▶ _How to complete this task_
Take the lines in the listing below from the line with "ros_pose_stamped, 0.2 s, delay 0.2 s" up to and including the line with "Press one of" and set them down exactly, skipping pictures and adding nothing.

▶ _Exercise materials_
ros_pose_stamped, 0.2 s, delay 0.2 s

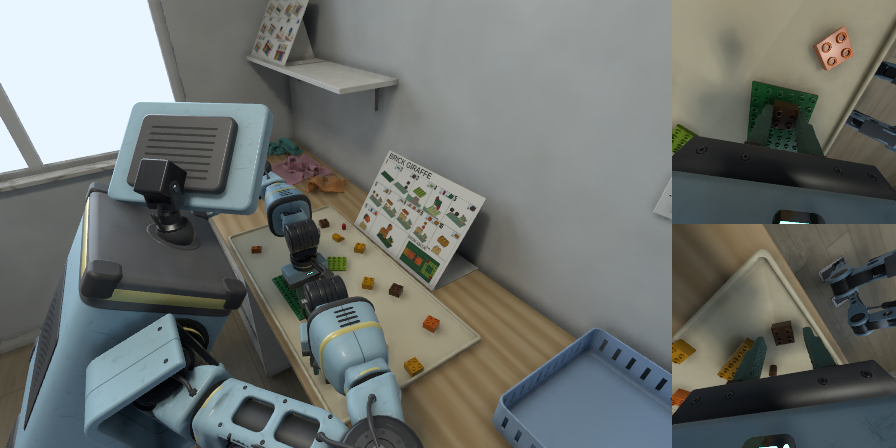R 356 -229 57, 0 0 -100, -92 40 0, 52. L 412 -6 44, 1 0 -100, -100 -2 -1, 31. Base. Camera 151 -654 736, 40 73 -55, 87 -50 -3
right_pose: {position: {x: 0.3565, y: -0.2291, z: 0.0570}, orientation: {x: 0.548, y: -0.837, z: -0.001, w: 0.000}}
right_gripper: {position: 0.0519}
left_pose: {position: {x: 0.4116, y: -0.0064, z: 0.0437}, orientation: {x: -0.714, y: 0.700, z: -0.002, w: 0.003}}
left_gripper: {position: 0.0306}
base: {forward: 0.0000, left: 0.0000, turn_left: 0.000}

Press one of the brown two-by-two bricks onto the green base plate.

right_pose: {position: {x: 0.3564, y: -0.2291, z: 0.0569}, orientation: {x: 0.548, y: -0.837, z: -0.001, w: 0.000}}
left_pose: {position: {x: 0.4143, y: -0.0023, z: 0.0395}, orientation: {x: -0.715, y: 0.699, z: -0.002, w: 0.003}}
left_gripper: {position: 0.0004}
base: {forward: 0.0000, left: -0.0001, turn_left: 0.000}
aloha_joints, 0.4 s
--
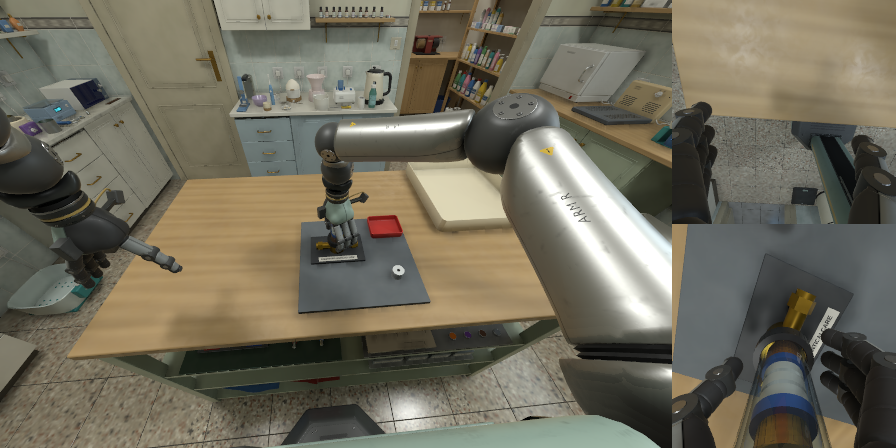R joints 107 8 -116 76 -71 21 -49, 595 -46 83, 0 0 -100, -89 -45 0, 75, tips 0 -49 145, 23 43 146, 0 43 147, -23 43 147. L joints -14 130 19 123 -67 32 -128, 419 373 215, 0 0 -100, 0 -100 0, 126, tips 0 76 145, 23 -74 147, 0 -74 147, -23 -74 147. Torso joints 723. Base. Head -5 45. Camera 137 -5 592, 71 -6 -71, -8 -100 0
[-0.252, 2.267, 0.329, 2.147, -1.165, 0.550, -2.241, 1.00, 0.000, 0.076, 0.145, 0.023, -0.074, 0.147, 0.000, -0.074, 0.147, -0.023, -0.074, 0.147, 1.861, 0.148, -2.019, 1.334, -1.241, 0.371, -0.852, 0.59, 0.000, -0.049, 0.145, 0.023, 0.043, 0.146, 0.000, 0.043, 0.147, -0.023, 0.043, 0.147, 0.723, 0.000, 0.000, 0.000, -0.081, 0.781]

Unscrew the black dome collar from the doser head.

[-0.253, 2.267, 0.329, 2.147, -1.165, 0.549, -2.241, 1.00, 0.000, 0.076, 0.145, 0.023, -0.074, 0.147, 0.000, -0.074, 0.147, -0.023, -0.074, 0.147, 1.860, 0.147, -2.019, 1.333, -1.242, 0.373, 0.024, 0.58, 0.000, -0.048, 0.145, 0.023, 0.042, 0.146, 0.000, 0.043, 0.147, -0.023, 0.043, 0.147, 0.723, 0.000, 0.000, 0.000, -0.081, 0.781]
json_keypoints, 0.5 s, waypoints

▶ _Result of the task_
ros_pose_stamped, 0.2 s, delay 0.2 s

R 356 -229 57, 0 0 -100, -92 40 0, 52. L 412 -6 44, 1 0 -100, -100 -2 -1, 31. Base. Camera 151 -654 736, 40 73 -55, 87 -50 -3
right_pose: {position: {x: 0.3565, y: -0.2291, z: 0.0570}, orientation: {x: 0.548, y: -0.837, z: -0.001, w: 0.000}}
right_gripper: {position: 0.0519}
left_pose: {position: {x: 0.4116, y: -0.0064, z: 0.0437}, orientation: {x: -0.714, y: 0.700, z: -0.002, w: 0.003}}
left_gripper: {position: 0.0306}
base: {forward: 0.0000, left: 0.0000, turn_left: 0.000}

Press one of the brown two-by-two bricks onto the green base plate.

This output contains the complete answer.